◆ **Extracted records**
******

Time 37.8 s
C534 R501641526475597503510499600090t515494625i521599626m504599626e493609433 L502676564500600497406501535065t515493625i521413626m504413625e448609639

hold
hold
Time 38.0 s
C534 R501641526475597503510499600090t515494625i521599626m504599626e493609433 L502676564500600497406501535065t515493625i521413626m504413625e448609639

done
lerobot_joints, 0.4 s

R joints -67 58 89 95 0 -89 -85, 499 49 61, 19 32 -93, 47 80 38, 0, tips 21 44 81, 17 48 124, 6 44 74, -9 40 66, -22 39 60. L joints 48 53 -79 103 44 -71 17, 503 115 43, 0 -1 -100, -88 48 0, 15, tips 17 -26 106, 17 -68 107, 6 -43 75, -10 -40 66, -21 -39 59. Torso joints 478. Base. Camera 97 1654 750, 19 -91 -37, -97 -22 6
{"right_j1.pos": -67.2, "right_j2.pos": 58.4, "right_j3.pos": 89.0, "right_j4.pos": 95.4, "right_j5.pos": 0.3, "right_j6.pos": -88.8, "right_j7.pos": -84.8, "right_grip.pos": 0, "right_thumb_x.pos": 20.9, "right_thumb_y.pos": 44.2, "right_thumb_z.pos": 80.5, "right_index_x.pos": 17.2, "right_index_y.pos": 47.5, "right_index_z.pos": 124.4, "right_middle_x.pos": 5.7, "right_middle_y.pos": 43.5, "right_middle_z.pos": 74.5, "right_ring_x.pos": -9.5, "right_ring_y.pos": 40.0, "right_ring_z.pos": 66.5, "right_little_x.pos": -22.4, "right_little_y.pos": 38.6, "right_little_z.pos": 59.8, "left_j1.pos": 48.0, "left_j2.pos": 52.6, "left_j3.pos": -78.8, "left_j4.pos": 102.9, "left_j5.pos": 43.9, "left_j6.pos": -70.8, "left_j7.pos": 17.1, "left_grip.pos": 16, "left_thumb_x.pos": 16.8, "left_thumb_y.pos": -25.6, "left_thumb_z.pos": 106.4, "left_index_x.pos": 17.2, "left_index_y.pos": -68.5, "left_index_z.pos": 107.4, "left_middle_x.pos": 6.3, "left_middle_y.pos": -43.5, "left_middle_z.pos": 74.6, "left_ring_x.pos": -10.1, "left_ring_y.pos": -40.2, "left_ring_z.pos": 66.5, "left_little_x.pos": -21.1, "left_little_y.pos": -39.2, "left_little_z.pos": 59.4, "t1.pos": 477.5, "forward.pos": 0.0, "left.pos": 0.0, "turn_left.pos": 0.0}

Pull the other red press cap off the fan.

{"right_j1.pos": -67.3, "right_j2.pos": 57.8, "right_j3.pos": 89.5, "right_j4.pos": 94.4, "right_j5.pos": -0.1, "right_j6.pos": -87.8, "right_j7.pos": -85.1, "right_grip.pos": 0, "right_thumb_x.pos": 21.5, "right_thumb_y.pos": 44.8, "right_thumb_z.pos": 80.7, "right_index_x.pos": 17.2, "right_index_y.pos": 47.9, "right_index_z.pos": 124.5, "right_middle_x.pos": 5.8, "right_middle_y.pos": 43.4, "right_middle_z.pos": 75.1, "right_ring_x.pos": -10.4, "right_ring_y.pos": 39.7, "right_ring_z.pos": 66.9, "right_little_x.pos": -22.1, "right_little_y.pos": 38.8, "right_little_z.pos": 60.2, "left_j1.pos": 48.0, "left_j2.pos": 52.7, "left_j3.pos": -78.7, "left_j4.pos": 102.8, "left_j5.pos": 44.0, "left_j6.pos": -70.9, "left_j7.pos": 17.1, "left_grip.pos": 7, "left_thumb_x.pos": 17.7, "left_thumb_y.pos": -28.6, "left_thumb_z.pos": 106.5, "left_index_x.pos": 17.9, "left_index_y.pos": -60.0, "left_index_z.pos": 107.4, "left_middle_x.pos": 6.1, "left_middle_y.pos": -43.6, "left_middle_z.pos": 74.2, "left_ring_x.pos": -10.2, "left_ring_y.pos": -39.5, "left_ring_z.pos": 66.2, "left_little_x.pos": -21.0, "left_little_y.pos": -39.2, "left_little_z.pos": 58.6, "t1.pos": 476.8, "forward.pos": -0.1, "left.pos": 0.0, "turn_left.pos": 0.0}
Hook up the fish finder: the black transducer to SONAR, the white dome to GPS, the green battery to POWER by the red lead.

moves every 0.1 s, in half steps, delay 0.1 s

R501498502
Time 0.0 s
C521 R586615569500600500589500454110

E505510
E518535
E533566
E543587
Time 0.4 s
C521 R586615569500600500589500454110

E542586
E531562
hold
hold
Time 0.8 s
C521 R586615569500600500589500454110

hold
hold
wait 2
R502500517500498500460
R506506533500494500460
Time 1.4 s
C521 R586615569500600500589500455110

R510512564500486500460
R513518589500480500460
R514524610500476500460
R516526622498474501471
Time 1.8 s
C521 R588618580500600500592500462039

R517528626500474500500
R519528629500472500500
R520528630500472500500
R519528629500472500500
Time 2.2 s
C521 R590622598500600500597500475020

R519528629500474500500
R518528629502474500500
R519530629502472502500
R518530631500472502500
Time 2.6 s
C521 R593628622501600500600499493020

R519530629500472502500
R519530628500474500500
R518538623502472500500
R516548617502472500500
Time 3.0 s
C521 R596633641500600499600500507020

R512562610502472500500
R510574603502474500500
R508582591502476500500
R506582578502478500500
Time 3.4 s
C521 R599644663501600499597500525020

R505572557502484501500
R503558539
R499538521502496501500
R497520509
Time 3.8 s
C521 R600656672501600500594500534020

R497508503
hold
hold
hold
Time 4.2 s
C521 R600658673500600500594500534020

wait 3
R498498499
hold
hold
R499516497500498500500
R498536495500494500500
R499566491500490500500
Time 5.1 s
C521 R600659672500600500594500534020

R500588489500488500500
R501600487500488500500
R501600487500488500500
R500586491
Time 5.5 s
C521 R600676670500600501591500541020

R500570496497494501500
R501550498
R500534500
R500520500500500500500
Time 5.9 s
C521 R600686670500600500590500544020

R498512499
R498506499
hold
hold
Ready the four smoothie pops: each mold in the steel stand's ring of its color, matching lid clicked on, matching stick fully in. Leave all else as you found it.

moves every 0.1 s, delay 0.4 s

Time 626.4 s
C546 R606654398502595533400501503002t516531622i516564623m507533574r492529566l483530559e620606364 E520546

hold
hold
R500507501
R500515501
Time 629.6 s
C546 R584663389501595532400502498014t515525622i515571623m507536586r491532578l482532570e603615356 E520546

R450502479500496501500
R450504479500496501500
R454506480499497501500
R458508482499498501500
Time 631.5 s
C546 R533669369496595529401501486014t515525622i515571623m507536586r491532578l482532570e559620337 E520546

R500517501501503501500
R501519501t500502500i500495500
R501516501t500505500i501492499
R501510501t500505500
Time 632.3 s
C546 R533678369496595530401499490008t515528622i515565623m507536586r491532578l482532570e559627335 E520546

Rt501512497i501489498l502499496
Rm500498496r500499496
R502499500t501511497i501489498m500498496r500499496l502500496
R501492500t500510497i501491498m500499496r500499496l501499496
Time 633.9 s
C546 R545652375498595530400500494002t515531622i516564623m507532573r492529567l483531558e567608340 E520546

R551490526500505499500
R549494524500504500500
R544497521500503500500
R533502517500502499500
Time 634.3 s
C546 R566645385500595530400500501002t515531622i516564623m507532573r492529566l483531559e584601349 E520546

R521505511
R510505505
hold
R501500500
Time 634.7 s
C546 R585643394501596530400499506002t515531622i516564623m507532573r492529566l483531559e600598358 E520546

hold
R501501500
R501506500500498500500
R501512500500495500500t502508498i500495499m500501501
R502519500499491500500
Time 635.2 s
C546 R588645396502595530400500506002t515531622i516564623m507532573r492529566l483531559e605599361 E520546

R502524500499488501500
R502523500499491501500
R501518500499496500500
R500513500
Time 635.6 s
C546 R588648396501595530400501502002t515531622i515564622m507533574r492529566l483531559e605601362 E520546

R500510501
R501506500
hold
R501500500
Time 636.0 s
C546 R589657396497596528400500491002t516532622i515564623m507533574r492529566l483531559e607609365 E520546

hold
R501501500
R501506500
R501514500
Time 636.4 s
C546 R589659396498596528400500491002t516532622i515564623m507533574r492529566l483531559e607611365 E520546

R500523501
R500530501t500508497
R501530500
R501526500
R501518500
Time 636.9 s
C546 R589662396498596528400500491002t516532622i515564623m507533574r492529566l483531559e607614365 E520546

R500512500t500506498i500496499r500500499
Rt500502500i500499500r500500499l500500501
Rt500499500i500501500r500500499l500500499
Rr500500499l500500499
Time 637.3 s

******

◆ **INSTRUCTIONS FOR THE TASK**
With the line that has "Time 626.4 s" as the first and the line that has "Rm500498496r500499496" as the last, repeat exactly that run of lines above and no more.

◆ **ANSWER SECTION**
Time 626.4 s
C546 R606654398502595533400501503002t516531622i516564623m507533574r492529566l483530559e620606364 E520546

hold
hold
R500507501
R500515501
Time 629.6 s
C546 R584663389501595532400502498014t515525622i515571623m507536586r491532578l482532570e603615356 E520546

R450502479500496501500
R450504479500496501500
R454506480499497501500
R458508482499498501500
Time 631.5 s
C546 R533669369496595529401501486014t515525622i515571623m507536586r491532578l482532570e559620337 E520546

R500517501501503501500
R501519501t500502500i500495500
R501516501t500505500i501492499
R501510501t500505500
Time 632.3 s
C546 R533678369496595530401499490008t515528622i515565623m507536586r491532578l482532570e559627335 E520546

Rt501512497i501489498l502499496
Rm500498496r500499496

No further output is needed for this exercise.